CML - Diagnosis
Diagnosing CML usually involves a series of blood and bone marrow tests. After your doctor takes samples of your blood and bone marrow, a hematopathologist, a specialist who studies blood cell diseases, confirms the diagnosis and identifies your CML phase.
When examining your blood and bone marrow cells, your hematopathologist will confirm the CML diagnosis by the presence of the Philadelphia (Ph) chromosome and the number of cells with the BCR-ABL oncogene. BCR-ABL oncogene is a mutated gene that tells your cancer cells to make a specific type of protein that leads to CML.
Tests your doctor may use to diagnose CML are blood tests, bone marrow tests, cytogenetic analysis, fluorescence in situ hybridization (FISH) or polymerase chain reaction (PCR). If you are diagnosed with CML, you will then undergo blood and bone marrow tests during therapy to measure your treatment response.
In order to make a CML diagnosis, your blood work will need to be sent to a lab for testing. Doctors at the testing facility will do a complete blood count (CBC), which shows the number of red cells, white cells and platelets in the blood. If you do have CML, you will have a lower-than-normal number of red cells, an abnormal number of platelets and a high number of white cells.
In addition to this, the doctor will do a blood cell examination, which shows whether you have leukemic blast cells and marrow cells in your blood. If you have CML, there will be a high proportion of white cells called myelocytes and neutrophils.
Bone marrow testing involves two steps usually done at the same time: a bone marrow aspiration to remove a liquid marrow sample and a bone marrow biopsy to remove a small amount of bone filled with marrow.
These tests measure the number and structure of the chromosomes, confirm blood test findings and determine if there is a chromosome abnormality, such as the Ph chromosome.
A cytogenetic analysis test identifies certain changes in chromosomes and genes. For the test, your hematopathologist will look at how your chromosomes are mapped, called a karyotype. If your doctor detects the Ph chromosome on the karyotype and other tests show a high white cell count, the CML diagnosis is confirmed.
FISH is a sensitive test that can detect BCR-ABL by using fluorescent dyes. A standard cytogenetic analysis can detect the Ph chromosome in about 90 percent of CML patients. Some patients show no evidence of the Ph chromosome during basic cytogenetic testing, but the FISH test may detect the presence of the abnormal BCR-ABL gene.

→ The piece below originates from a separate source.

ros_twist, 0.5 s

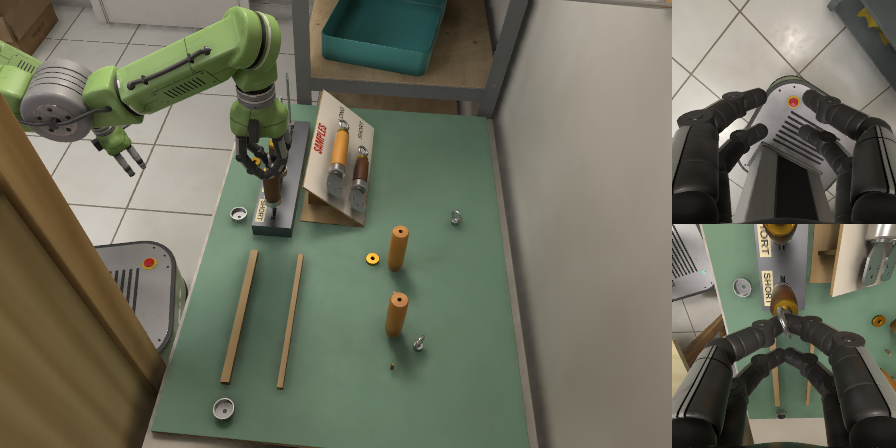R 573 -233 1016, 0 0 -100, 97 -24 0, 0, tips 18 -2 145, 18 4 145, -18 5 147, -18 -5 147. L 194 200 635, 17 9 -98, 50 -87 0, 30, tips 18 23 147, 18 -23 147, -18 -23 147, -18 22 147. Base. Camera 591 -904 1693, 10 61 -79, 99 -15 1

This test is used to diagnose CML and to track response to therapy once treatment has begun and can be performed with either blood or bone marrow cells. It is an extra-sensitive test that can detect and measure BCR-ABL oncogenes not found by other tests, such as FISH. PCR allows a more sensitive follow-up of patients in remission and can help determine whether additional treatment is needed.
The phase of your chronic myeloid leukemia (CML) plays a large part in determining the type of treatment you'll receive. CML has three phases: chronic phase, accelerated phase and blast crisis phase.
Each phase describes CML's progression, determined by the number of blast cells (white cells that don't fully form as they should, blocking production of functioning blood cells) in the blood and bone marrow.
Most patients are diagnosed during CML's chronic phase when symptoms are mild or not noticeable. During this phase, your white cells can still fight infection and long-term drug therapy is used to control your CML. Once treatment has started, patients can usually return to normal activities.
A small number of patients diagnosed and treated during the chronic phase progress to the accelerated phase.
If you're diagnosed during accelerated phase CML, you may have:
- A lower-than-normal number of red cells
- A lower-than-normal number of platelets
- An increase or decrease in white cells
- A high number of blast cells in the blood and bone marrow
- A swollen spleen, which can cause stomach discomfort
- A general feeling of ill health
If you're diagnosed in CML's blast crisis phase, you usually have an increased number of blast cells in your bone marrow and blood. In addition, blast crisis phase patients also have a lower-than-normal number of red cells and platelets.
In this phase, it is common to experience infection, bleeding, a lack of energy or feelings of tiredness, shortness of breath, stomach pain or bone pain.
Once CML reaches this more severe, advanced phase, its effects on patients are similar to those caused by an acute leukemia and can be life-threatening. In about 25 percent of people, the transformation in the blast crisis takes on the appearance of acute lymphoblastic leukemia (ALL), while in the majority it takes on the appearance of acute myeloid leukemia (AML).